Il Salame di Varzi DOP, espressione della salumeria dell’Oltrepò Pavese, ha registrato risultati molto positivi nei primi sei mesi del 2017. Il totale del peso dell’impasto utilizzato per la produzione è stato di 228.274,95 kg e ha segnato un  + 4,4% rispetto al 2016. Il numero totale dei salami DOP prodotti è stato di 248.900, con un aumento del +3,7%. La tipologia dei salami prodotti è stata perlopiù nel formato di piccola pezzatura, più adatti al consumo domestico.

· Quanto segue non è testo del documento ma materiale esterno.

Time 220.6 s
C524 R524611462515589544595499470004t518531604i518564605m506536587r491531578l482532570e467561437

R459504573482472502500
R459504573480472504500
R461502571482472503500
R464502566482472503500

Il Salame di Varzi oggi è conosciuto e apprezzato in Lombardia, Piemonte, Liguria, Emilia Romagna e Veneto ma il Consorzio sta cercando di aumentare la sua diffusione anche grazie ad un accordo fatto con l’Associazione “La strada dei vini e dei sapori dell’Oltrepò” che promuove l’abbinamento tra il vino e il salume.

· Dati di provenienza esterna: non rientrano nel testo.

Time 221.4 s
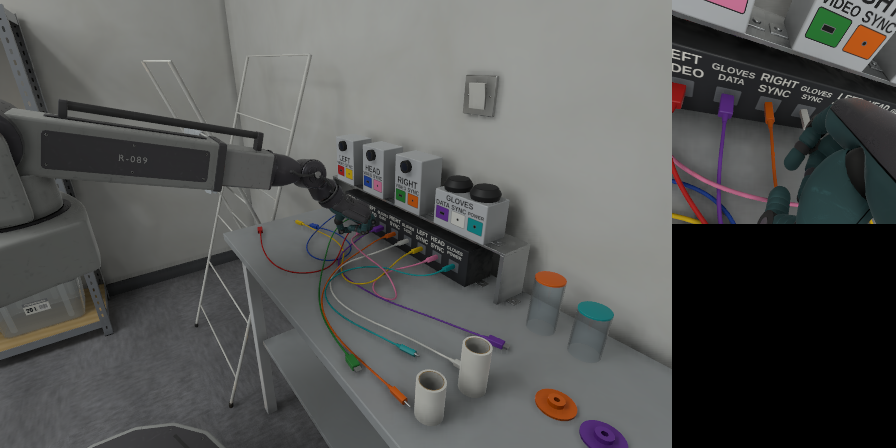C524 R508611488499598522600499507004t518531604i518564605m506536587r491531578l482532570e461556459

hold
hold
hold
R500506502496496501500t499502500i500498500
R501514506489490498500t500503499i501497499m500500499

Questo salume è caratterizzato dal dosaggio ottimale degli ingredienti accuratamente scelti, dalle tecniche di lavorazione contadine che si sono affinate attraverso i secoli, pur mantenendo la loro originalità, e anche dalla conformazione del territorio, favorito da quel micro-clima montano tipico della Valle Staffora tra la brezza marina ligure e l’aria fresca di montagna. L’insieme di queste condizioni ha permesso ai produttori di sfruttare l’instaurarsi di particolari processi enzimatici e la trasformazione biochimica del prodotto per il quale vengono utilizzate le parti più nobili del maiale, secondo le proporzioni stabilite dal Disciplinare di produzione. È realizzato con carne di suino macinata e sapientemente mescolata a sale marino, pepe in grani e infuso di aglio in vino rosso.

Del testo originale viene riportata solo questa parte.